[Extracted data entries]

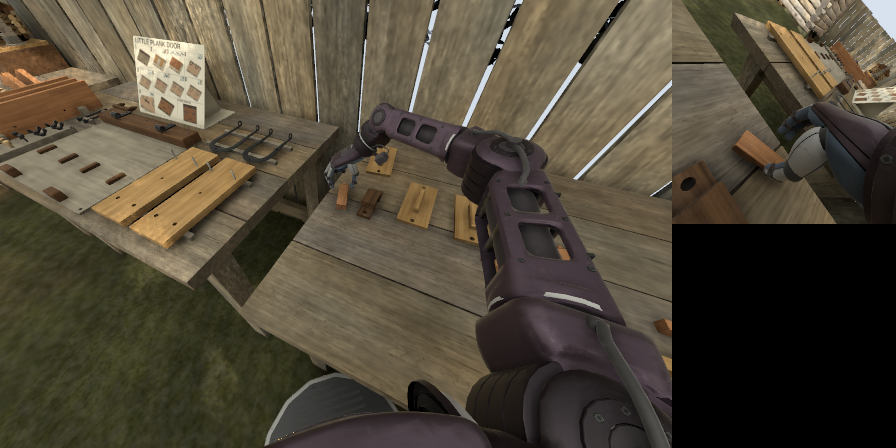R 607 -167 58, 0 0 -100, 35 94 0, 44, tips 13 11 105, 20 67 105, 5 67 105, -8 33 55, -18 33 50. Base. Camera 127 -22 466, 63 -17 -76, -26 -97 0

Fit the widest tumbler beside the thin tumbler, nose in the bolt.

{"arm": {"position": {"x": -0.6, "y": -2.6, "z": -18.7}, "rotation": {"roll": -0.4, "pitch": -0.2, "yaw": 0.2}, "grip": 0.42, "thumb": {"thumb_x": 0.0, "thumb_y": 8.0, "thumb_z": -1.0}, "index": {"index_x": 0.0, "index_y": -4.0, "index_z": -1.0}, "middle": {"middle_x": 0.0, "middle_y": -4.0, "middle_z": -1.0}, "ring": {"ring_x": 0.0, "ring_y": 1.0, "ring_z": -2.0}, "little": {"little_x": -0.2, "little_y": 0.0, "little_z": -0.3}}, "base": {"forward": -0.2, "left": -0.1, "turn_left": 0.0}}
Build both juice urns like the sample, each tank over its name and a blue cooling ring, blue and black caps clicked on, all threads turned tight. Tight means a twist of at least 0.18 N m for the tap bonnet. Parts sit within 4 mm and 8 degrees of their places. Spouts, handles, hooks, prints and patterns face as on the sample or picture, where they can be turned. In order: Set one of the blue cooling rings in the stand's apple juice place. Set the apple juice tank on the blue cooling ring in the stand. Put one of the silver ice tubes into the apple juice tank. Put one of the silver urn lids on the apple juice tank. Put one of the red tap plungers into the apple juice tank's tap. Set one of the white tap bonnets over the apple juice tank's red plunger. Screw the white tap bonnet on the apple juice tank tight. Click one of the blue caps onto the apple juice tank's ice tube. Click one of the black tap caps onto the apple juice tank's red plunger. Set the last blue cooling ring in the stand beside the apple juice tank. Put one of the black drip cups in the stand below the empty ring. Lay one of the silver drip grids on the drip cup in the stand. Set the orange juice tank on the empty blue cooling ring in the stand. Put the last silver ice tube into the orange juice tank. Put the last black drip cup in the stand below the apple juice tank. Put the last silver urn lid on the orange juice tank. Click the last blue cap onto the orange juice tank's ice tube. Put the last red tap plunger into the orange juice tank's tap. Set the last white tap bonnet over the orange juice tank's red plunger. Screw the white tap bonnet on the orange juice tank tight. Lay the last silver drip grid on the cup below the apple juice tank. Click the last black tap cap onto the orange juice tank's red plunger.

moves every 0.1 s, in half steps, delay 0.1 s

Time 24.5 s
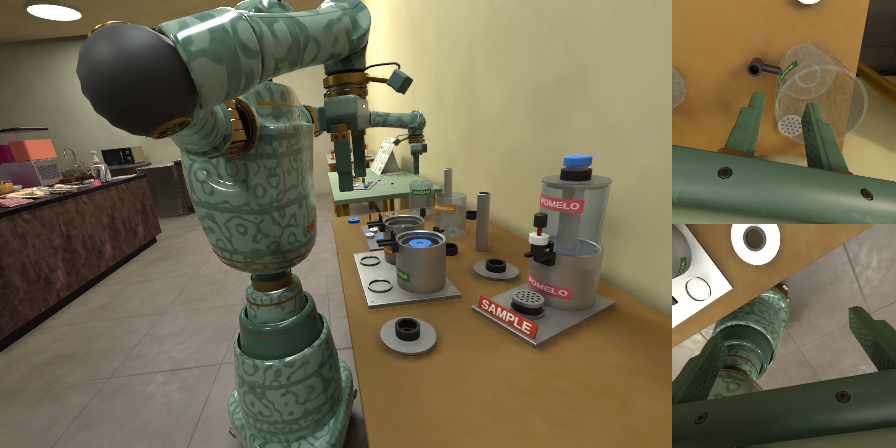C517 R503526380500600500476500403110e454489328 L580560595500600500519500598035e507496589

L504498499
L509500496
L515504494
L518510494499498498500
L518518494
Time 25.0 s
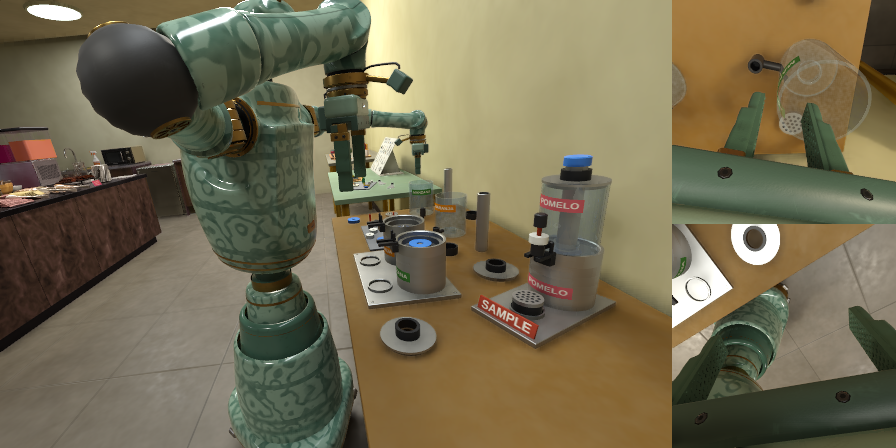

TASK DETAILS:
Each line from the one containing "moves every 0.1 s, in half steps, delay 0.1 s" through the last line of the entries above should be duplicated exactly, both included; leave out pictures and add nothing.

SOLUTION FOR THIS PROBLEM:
moves every 0.1 s, in half steps, delay 0.1 s

Time 24.5 s
C517 R503526380500600500476500403110e454489328 L580560595500600500519500598035e507496589

L504498499
L509500496
L515504494
L518510494499498498500
L518518494
Time 25.0 s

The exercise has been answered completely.